I know I am definitely depressed at the moment, as I don’t want to go anywhere, I have no motivation, I want to avoid people, I feel depressed and I’m feeling alone and isolated.

I was thinking tonight, I don’t know how much of my perception of my fiance and our relationship is down to the effect of my mental health and how much is based on fact. As sometimes I truly appreciate him and feel good about us and other times I feel anger and resentment. And I don’t know what to think or feel about all this. It is all very confusing.

I feel really tired, but then again, I did an hour ago when I went up to bed, yet boom, I lie down for a bit and I’m wide awake! So I really don’t trust my bodies ability to fall asleep without my sleep medication(Quetiapine) with this fact considered.

It is Sunday right now and the FGC(family group conference) review regarding my 2 youngest child is tomorrow morning. So I hope I am able to get a decent sleep tonight, with that being so soon.

I had even more stress thrown at me yesterday. I received a letter from IRD(inland revenue department) stating that they will be taking $17 per week out of my benefit for child support. I believe the reason this has all fallen on me, is because my older daughters Dad has become uncontactable. But that does not make it any less unfair. As we already struggle so much which money and this has just made things even harder.

I am not impressed that today is already 1/2 over and my older daughters Granddad has not brought her over yet. As I have not seen her for 2 weeks. I feel it is quite selfish them taking her the majority of the weekends. As I am supposed to be able to see her every week and I am her mother after all and she is my 1st child and was my only child for 6 1/2 years.

I was thinking late last night … instead of sleeping as I should have been. And have considered these thoughts a couple of times in the past. That my mental health taking such a huge dive downhill directly after I had my son, was just not as simple as the fact the labour was so traumatic. I feel that happening was more of a trigger, that brought up a culminating of events and issues that were unresolved from my past. And that was what made me experience a whole new level of mental unwellness. This is part of why I feel such a need for actual one to one therapy. As, though I have done much of the work myself to get to where I am now with my mental health. It doesn’t truly fix things and work through any unresolved issues from the past.
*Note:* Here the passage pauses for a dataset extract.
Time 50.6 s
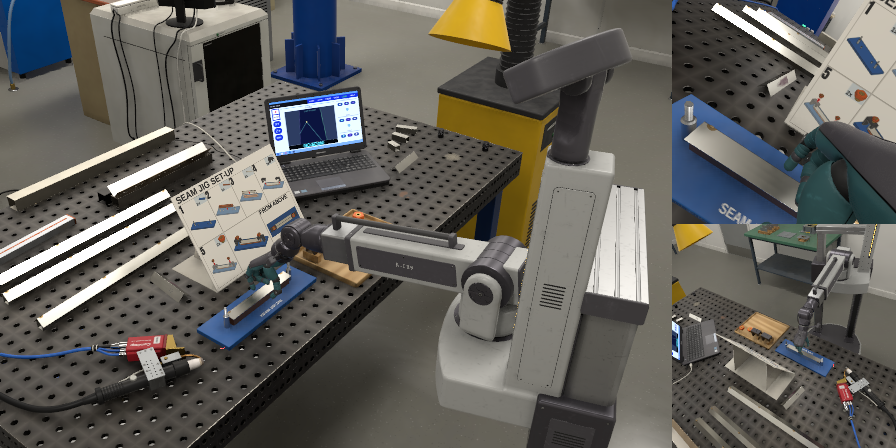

I don’t know if I have ever talked about some of the events in my past that have been pretty horrible in themselves. These are some of the events. My Dad being killed in an accident, which involved him on his motorbike and a truck. This was when I was 2 1/2 years old and I have always grieved for the Dad I never really got to know. My Granddad(my Dad’s father) whom I was very close with, dying of a stroke when I was only 12. My aunty(my Mum’s sister) dying of cancer. And my cousin(my Mum’s sister, who died of cancers son) being murdered a few years back. And then, while I was pregnant with my 2nd daughter, we were robbed and the same week I found out I was pregnant with my 2nd daughter, my older daughters Dad had tried to commit suicide and nearly succeeded, so was in ICU for some time and my Mum had a heart attack. Thankfully she was ok too. Plus there is how many times I was raped in my teenage years. And when I was 7, on a school bus trip. The bus we were on hit a motorcyclist and he was quite badly injured.

So yeah, those traumas in the past, I felt, came to a head with the trauma of my labour with my son.

And while acknowledging all this is big. It still doesn’t resolve the issues.